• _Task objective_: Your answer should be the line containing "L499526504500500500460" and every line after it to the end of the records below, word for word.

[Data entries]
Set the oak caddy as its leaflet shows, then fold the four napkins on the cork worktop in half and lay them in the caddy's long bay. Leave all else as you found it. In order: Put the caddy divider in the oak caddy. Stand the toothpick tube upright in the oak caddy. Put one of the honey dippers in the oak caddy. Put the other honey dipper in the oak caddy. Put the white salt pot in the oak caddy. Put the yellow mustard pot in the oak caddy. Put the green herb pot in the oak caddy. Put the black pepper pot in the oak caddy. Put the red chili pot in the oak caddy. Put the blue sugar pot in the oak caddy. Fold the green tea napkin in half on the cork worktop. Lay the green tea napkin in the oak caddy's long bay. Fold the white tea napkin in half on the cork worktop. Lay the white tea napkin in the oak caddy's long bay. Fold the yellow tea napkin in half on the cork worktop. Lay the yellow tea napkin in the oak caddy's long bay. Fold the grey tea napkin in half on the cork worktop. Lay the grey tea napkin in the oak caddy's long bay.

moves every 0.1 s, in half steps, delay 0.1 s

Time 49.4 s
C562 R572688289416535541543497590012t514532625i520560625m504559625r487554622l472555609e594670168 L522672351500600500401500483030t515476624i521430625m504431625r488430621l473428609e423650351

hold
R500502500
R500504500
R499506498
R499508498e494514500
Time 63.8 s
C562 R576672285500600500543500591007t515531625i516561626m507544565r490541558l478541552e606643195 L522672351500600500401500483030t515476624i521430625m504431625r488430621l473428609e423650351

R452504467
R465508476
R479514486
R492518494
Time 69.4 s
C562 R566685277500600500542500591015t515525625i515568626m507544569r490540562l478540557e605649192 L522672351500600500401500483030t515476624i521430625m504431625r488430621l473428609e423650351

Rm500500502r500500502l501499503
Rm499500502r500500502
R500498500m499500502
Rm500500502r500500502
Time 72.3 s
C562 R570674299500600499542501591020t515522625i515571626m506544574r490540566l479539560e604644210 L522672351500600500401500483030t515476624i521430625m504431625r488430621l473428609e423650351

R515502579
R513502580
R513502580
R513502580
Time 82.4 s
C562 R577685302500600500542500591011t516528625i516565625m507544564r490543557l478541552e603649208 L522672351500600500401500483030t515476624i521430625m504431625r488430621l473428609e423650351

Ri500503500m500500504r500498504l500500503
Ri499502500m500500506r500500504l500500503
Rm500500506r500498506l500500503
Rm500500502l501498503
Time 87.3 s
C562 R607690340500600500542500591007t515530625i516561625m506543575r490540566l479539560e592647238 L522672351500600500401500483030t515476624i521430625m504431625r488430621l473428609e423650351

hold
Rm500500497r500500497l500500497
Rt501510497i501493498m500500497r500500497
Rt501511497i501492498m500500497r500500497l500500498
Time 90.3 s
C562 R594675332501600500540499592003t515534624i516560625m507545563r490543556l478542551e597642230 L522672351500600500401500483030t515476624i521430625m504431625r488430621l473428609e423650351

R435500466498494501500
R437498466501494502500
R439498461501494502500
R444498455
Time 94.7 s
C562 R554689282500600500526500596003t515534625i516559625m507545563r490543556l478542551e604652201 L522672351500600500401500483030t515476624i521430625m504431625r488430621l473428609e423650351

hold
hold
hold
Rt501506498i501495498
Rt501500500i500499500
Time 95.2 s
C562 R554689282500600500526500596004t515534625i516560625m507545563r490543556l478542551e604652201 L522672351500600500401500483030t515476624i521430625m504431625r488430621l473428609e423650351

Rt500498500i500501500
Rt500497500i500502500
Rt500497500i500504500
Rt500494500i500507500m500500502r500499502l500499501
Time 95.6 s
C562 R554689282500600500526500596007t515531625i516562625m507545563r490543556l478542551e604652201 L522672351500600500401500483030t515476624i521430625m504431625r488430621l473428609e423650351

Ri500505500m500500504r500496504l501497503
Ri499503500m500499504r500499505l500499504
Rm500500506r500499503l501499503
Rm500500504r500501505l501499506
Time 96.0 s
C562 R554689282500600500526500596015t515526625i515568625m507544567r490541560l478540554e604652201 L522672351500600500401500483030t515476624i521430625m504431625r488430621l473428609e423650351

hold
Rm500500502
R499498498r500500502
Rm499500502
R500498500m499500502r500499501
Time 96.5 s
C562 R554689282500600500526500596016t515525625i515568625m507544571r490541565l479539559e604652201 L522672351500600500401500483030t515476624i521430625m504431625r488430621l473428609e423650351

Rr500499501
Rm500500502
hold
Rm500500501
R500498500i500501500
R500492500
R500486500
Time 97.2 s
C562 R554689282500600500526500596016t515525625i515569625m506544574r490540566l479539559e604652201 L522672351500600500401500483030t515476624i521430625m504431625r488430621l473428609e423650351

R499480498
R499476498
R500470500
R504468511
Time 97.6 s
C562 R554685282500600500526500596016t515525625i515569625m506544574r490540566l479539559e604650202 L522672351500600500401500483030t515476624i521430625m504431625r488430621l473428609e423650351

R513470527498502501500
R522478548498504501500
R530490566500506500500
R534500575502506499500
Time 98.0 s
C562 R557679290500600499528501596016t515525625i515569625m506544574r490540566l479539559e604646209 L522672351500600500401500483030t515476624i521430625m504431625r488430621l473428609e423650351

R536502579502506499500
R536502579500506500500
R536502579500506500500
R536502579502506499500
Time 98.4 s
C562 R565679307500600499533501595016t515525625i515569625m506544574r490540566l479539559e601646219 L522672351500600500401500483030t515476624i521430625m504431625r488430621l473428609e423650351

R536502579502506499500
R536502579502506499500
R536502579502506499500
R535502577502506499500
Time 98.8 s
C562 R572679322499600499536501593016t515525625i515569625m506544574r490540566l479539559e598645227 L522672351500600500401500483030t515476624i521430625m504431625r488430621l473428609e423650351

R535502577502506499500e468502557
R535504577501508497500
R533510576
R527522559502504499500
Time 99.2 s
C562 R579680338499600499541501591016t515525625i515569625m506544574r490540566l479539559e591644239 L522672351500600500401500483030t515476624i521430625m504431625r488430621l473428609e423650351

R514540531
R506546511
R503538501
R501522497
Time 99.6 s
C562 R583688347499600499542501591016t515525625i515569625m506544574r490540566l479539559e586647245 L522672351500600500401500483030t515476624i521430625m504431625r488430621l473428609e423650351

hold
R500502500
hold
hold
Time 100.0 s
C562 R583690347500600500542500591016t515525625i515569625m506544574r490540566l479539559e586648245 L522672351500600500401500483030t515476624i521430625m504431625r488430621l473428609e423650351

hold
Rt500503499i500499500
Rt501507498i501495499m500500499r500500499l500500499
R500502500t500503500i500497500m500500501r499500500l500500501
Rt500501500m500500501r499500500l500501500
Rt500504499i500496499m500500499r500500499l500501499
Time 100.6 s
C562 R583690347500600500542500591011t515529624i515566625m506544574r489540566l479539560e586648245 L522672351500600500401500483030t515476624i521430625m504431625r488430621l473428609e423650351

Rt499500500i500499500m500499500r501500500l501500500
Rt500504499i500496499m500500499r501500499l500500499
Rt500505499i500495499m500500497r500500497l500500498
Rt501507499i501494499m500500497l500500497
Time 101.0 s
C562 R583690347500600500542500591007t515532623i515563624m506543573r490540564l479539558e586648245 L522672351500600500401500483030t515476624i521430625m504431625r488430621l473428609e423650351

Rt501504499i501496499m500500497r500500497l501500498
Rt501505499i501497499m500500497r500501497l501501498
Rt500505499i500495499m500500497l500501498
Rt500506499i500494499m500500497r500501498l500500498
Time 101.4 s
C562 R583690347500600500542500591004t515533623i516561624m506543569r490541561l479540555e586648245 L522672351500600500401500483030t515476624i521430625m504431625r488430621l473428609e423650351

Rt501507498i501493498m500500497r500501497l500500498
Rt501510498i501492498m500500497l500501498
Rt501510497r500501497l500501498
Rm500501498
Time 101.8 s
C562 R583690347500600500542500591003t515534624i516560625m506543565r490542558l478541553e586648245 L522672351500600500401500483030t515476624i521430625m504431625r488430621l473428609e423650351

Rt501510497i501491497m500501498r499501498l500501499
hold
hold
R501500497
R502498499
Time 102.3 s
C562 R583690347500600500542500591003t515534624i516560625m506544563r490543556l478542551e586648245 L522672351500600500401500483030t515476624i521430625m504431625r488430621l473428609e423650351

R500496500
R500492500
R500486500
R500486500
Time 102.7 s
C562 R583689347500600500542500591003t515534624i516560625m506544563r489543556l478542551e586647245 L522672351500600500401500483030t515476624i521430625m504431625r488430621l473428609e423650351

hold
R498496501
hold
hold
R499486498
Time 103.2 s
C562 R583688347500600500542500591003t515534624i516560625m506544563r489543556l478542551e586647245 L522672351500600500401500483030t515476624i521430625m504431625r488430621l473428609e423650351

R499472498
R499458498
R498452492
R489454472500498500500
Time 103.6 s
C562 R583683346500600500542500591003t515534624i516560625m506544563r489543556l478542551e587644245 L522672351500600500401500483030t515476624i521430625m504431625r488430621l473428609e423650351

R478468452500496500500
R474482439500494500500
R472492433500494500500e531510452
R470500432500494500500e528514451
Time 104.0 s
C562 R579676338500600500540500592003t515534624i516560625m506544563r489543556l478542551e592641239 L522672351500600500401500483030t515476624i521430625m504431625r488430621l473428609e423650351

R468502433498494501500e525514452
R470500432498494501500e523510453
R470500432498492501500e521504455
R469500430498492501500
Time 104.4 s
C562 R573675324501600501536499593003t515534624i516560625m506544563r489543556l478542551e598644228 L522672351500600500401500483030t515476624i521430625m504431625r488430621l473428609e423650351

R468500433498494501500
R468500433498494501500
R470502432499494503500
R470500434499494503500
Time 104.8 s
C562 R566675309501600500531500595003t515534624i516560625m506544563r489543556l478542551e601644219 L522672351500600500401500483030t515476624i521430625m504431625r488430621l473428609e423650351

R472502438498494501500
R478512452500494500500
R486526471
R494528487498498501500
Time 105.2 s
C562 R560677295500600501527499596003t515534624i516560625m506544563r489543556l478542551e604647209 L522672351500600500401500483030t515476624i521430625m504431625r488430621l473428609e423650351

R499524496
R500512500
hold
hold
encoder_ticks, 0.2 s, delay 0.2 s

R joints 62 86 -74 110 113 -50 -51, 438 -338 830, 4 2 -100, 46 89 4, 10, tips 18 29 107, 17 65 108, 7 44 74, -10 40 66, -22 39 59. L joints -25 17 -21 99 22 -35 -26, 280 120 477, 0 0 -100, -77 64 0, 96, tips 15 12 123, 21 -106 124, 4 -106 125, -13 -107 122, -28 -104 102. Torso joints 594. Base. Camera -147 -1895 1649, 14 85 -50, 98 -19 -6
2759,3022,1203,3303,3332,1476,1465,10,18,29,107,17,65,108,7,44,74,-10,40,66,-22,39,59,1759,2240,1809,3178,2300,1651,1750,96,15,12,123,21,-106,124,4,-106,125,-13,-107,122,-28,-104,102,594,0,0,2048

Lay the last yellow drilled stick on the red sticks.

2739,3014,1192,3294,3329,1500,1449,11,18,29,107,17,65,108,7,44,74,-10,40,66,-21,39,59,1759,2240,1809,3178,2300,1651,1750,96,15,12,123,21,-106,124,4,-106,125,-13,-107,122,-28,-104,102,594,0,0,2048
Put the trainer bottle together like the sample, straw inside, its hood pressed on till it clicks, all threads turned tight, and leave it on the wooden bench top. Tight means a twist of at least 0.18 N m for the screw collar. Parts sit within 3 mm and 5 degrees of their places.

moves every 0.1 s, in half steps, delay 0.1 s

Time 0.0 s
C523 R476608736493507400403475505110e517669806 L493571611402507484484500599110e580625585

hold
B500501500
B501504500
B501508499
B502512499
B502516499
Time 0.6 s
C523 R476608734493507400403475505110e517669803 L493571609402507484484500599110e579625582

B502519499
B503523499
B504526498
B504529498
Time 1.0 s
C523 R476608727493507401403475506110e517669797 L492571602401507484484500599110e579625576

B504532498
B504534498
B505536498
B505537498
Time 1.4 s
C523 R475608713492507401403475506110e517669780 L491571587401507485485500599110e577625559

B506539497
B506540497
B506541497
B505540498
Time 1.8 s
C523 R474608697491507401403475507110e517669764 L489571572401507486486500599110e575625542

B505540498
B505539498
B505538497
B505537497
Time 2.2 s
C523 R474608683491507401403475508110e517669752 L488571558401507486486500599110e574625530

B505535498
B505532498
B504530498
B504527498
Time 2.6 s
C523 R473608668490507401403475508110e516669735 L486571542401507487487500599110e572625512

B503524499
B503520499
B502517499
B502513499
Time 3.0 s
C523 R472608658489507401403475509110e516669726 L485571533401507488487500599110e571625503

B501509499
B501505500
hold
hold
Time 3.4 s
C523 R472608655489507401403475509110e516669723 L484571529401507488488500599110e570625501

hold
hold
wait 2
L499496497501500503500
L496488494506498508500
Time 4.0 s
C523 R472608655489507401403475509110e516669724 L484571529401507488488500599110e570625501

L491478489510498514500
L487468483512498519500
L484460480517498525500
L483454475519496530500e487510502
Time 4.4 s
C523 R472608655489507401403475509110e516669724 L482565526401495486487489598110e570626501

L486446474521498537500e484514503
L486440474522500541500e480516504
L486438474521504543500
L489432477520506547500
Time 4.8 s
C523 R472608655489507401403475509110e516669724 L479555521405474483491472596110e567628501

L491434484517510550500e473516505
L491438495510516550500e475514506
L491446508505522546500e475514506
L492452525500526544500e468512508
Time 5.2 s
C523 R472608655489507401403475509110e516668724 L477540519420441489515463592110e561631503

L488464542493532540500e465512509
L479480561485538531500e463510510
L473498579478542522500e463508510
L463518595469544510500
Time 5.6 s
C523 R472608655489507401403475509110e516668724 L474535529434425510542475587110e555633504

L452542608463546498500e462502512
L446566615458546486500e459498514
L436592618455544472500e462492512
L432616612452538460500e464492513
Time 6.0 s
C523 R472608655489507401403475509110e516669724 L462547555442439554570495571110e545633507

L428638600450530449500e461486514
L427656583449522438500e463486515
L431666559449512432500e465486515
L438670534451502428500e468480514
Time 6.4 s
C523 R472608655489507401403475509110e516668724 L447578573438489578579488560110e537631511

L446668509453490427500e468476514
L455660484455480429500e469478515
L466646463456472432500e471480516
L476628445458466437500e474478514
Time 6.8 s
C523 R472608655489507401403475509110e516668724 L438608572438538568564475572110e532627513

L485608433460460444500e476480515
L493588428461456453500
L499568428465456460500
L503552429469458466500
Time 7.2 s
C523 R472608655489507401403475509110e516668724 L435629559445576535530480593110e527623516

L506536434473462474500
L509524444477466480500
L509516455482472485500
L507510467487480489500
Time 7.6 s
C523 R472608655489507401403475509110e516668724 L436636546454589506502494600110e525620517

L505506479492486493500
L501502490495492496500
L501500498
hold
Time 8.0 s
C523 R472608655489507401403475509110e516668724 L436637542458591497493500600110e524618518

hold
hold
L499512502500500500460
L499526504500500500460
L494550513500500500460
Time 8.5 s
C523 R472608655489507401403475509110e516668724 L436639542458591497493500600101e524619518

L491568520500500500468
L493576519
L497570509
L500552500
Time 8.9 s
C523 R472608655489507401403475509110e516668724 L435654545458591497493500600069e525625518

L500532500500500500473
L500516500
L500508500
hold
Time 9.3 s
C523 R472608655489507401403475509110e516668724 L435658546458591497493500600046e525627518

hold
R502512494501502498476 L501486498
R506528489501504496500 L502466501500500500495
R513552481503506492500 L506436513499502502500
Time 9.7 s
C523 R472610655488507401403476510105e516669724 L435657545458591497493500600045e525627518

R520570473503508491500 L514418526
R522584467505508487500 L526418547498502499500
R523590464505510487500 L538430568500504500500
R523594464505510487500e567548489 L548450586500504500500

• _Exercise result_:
L499526504500500500460
L494550513500500500460
Time 8.5 s
C523 R472608655489507401403475509110e516668724 L436639542458591497493500600101e524619518

L491568520500500500468
L493576519
L497570509
L500552500
Time 8.9 s
C523 R472608655489507401403475509110e516668724 L435654545458591497493500600069e525625518

L500532500500500500473
L500516500
L500508500
hold
Time 9.3 s
C523 R472608655489507401403475509110e516668724 L435658546458591497493500600046e525627518

hold
R502512494501502498476 L501486498
R506528489501504496500 L502466501500500500495
R513552481503506492500 L506436513499502502500
Time 9.7 s
C523 R472610655488507401403476510105e516669724 L435657545458591497493500600045e525627518

R520570473503508491500 L514418526
R522584467505508487500 L526418547498502499500
R523590464505510487500 L538430568500504500500
R523594464505510487500e567548489 L548450586500504500500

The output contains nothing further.